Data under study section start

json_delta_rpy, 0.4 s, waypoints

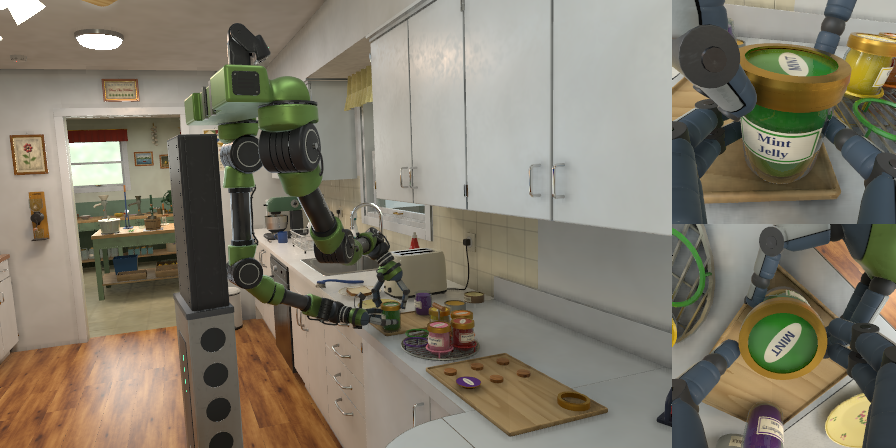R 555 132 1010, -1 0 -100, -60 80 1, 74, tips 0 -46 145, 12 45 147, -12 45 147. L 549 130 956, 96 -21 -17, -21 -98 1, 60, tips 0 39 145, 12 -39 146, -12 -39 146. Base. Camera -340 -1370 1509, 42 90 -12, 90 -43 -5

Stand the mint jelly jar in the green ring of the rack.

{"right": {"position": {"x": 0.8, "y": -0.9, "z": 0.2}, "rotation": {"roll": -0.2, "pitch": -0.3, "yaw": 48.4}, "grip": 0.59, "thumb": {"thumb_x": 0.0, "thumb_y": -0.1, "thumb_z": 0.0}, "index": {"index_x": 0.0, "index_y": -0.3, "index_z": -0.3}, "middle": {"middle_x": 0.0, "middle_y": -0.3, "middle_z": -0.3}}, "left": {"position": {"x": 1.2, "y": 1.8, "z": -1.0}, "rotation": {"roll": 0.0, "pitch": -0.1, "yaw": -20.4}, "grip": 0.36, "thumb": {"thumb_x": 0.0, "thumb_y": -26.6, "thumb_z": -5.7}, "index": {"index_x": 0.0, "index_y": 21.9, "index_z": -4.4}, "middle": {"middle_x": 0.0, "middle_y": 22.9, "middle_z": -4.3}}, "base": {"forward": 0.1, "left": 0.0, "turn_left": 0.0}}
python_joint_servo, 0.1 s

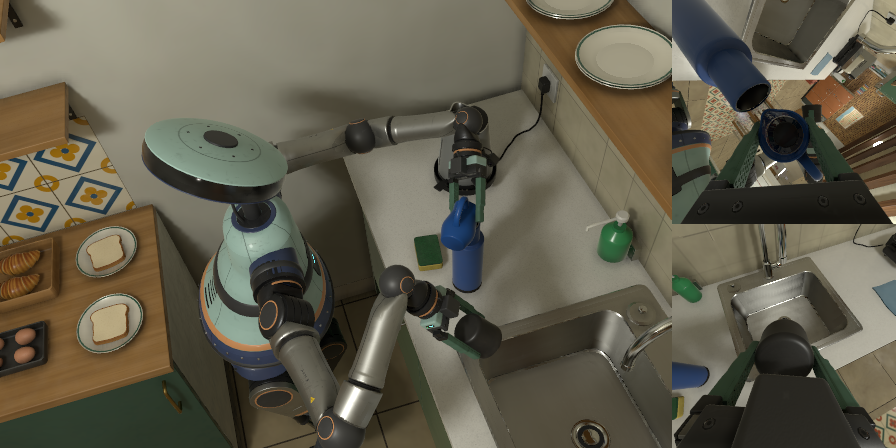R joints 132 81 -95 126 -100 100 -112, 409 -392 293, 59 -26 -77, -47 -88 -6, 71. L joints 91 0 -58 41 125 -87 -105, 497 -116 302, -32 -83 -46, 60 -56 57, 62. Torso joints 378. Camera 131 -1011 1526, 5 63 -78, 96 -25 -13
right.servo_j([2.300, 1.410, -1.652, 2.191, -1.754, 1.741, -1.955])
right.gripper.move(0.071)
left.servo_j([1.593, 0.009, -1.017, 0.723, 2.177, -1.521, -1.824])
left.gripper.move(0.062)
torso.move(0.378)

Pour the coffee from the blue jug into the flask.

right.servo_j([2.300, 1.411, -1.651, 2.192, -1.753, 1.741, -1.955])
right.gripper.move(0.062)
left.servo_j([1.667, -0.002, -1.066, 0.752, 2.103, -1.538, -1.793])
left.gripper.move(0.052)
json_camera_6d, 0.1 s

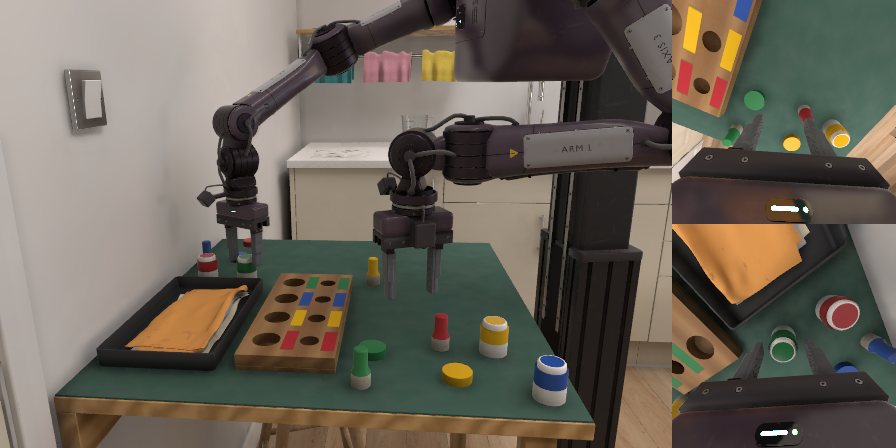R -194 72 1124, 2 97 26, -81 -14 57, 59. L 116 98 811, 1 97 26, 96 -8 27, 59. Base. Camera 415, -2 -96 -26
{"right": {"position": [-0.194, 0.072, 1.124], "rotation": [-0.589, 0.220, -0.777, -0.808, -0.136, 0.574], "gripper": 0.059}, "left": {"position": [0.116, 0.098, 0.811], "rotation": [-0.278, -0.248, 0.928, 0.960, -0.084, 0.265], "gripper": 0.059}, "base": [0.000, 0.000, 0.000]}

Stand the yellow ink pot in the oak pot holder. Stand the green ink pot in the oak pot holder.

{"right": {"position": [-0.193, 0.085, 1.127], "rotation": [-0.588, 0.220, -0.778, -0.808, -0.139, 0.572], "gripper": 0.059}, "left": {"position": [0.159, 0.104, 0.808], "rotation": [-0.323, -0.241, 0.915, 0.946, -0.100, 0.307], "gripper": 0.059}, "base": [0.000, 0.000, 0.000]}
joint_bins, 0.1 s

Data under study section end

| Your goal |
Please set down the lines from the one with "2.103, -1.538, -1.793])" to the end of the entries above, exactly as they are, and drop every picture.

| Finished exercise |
left.servo_j([1.667, -0.002, -1.066, 0.752, 2.103, -1.538, -1.793])
left.gripper.move(0.052)
json_camera_6d, 0.1 s

R -194 72 1124, 2 97 26, -81 -14 57, 59. L 116 98 811, 1 97 26, 96 -8 27, 59. Base. Camera 415, -2 -96 -26
{"right": {"position": [-0.194, 0.072, 1.124], "rotation": [-0.589, 0.220, -0.777, -0.808, -0.136, 0.574], "gripper": 0.059}, "left": {"position": [0.116, 0.098, 0.811], "rotation": [-0.278, -0.248, 0.928, 0.960, -0.084, 0.265], "gripper": 0.059}, "base": [0.000, 0.000, 0.000]}

Stand the yellow ink pot in the oak pot holder. Stand the green ink pot in the oak pot holder.

{"right": {"position": [-0.193, 0.085, 1.127], "rotation": [-0.588, 0.220, -0.778, -0.808, -0.139, 0.572], "gripper": 0.059}, "left": {"position": [0.159, 0.104, 0.808], "rotation": [-0.323, -0.241, 0.915, 0.946, -0.100, 0.307], "gripper": 0.059}, "base": [0.000, 0.000, 0.000]}
joint_bins, 0.1 s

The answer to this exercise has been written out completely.